By Keith Schlosser
AI ambition has outpaced enterprise readiness. In this article, Keith Schlosser explains why many business-led AI pilots are faltering and what CIOs must do next. You will learn how to replace fragmented experimentation with governed platforms, stronger architecture, and a structured recovery framework that turns unstable initiatives into scalable advantage.
Forrester’s Predictions 2026: Tech Leadership report says one in four CIOs will be asked to step in and fix failed, business-led AI projects. It’s not a hypothetical; it’s already happening.
Across industries, teams launched AI pilots without the enterprise backbone to sustain them. Many organizations didn’t have robust architectures, data governance, or even security boundaries in place before spinning up a dozen experiments. Some projects included IT input, but many didn’t—and as a result, the technical work never happened or was incomplete. What looked like innovation on paper quickly became a tangle of shadow integrations, brittle prompts, and ungoverned agents.
Now those projects are landing on the CIO’s desk with a familiar mandate: make it work—and make it safe.
From Chaos to Architecture
This isn’t the first time technology spread faster than its scaffolding. In the 1990s, departments rushed to deploy their own CRM systems. Pockets of value appeared, but the enterprise became fragmented and risky until IT stepped in to standardize and scale. The same pattern is playing out with AI.
CIOs are well positioned to stabilize what others started. The job now is to replace scattered experimentation with an architecture that provides context, control, and transparency across every AI initiative.
Why Platforms Are the Turning Point
When early AI pilots launched, there simply weren’t platforms to build on. Every team had to wire together its own stack—data pipelines, connectors, governance layers—from scratch. It was the only way to experiment, but it wasn’t sustainable.
That era is over. Purpose-built agentic AI platforms now exist to handle the heavy lifting: multi-model orchestration, observability, document preparation, and security. They let IT regain control of fragmented efforts without starting from zero.
As Eric Barroca, CEO of Vertesia, recently wrote, “Wiring stacks together isn’t innovation—it’s plumbing.” Platforms like this give CIOs the foundation for the turnaround.
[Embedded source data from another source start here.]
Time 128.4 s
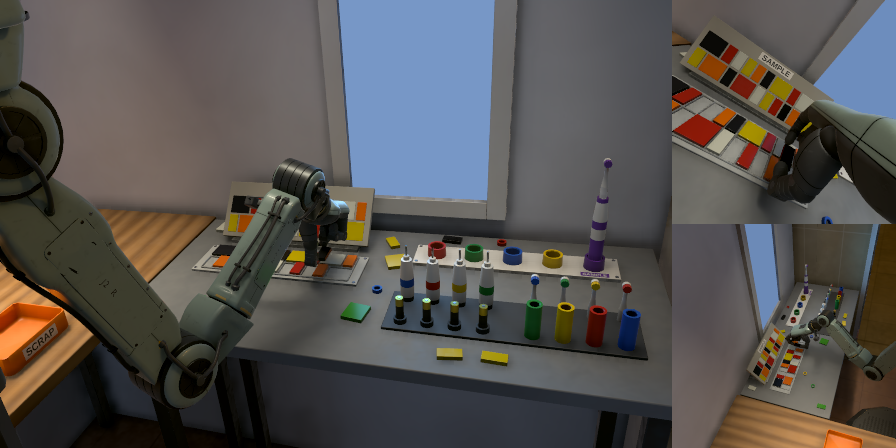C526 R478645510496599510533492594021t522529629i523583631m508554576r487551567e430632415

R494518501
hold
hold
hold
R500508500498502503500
They’re designed to wrap existing AI efforts with guardrails—central security, evaluation harnesses, and orchestration—so CIOs can skip the plumbing and focus on what matters: getting business outcomes from the systems already in motion.
This isn’t about slowing innovation. It’s about putting it on rails. The new job of IT leadership is to bring discipline to what’s already out there using the capabilities modern platforms provide:
- Governance at scale. Centralize security, authentication, and observability across every agent and model.
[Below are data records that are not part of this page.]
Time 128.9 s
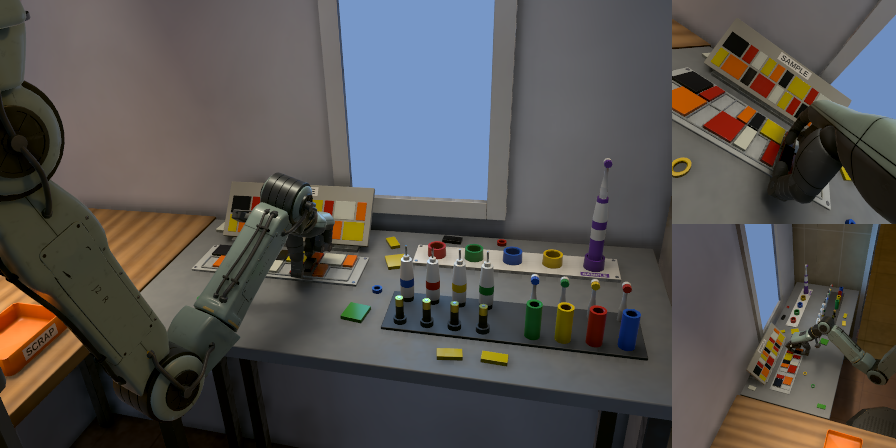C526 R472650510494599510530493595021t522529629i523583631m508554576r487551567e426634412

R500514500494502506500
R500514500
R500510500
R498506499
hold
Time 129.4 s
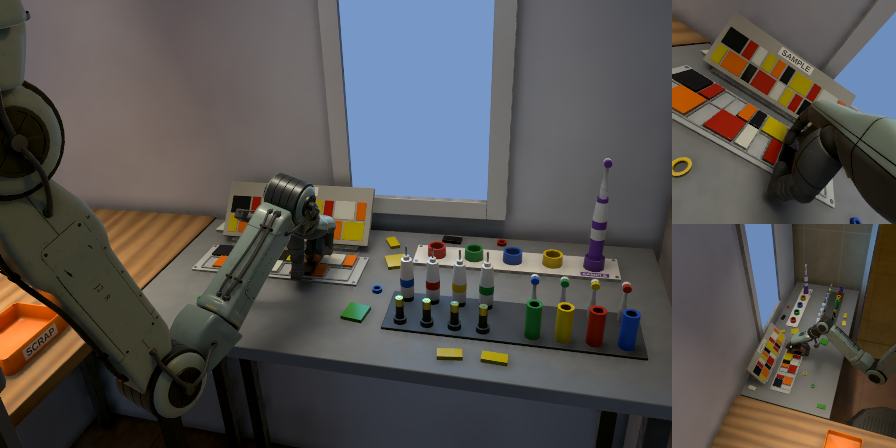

- Multi-model orchestration – The ability to use, compare, and switch across models (open or proprietary) as cost, speed, or performance shift.
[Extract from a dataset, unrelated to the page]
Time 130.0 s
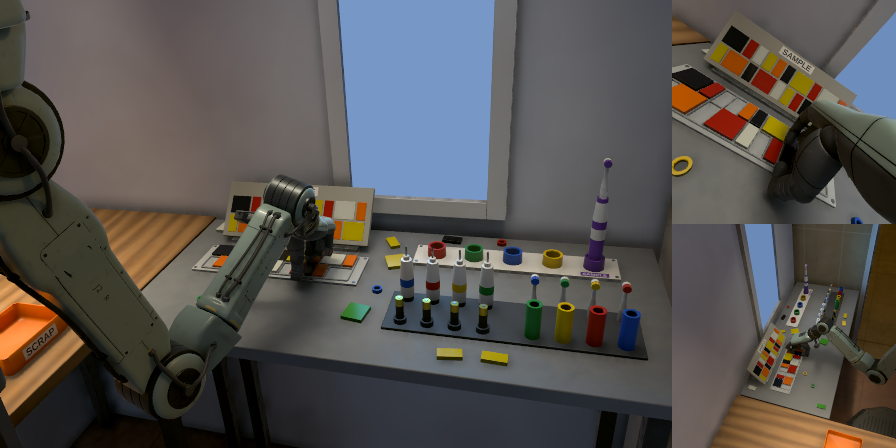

- Document and content preparation – Structuring long-form, multimodal content into retrievable knowledge for more accurate results from LLMs.
- Context preservation. Ensure systems can retain and apply business knowledge securely, so results are grounded in enterprise reality.
- Workflow integration – Agents that span documents, APIs, and systems to complete multi-step work.
A Practical Six-Step Rescue Framework
Most rescue efforts start out messy. Inherited agents behave inconsistently, data pipelines are brittle, and no one knows what’s in production. The framework below gives CIOs a structured way to re-establish order and move from firefighting to sustained control.
While these steps can be executed manually, modern AI platforms make much of the groundwork—monitoring, orchestration, and evaluation—faster and safer to implement.
- Triage – Benchmark every existing agent’s accuracy, cost, and reliability.
- Govern – Eliminate shadow projects, define access controls, and enforce audit trails.
- Re-ground – Improve retrieval pipelines and tool constraints to stabilize outputs.
- Route – Add model rotation and A/B testing to balance speed, cost, and compliance.
- Observe – All agent actions, outputs, and applications across all departments.
- Scale – Template what works and promote it safely from pilot to production.
What Comes Next
The fix doesn’t require ripping and replacing every project that went sideways. It requires giving IT the tools, structure, and authority to govern what’s already been built—and the clarity to advise what should continue.
AI doesn’t fail because the models are bad; it fails because the systems around them aren’t ready—and because teams are fragmented, each working on their own siloed initiatives. Now, CIOs have both the technology and the mandate to correct that.
This is more than rescue work. It’s a strategic opening for IT to reset the enterprise AI agenda—moving from scattered, business-led pilots to a governed, outcome-driven platform model. The CIOs who seize that moment won’t just stabilize AI in their organizations—they’ll define how it’s run for the next decade.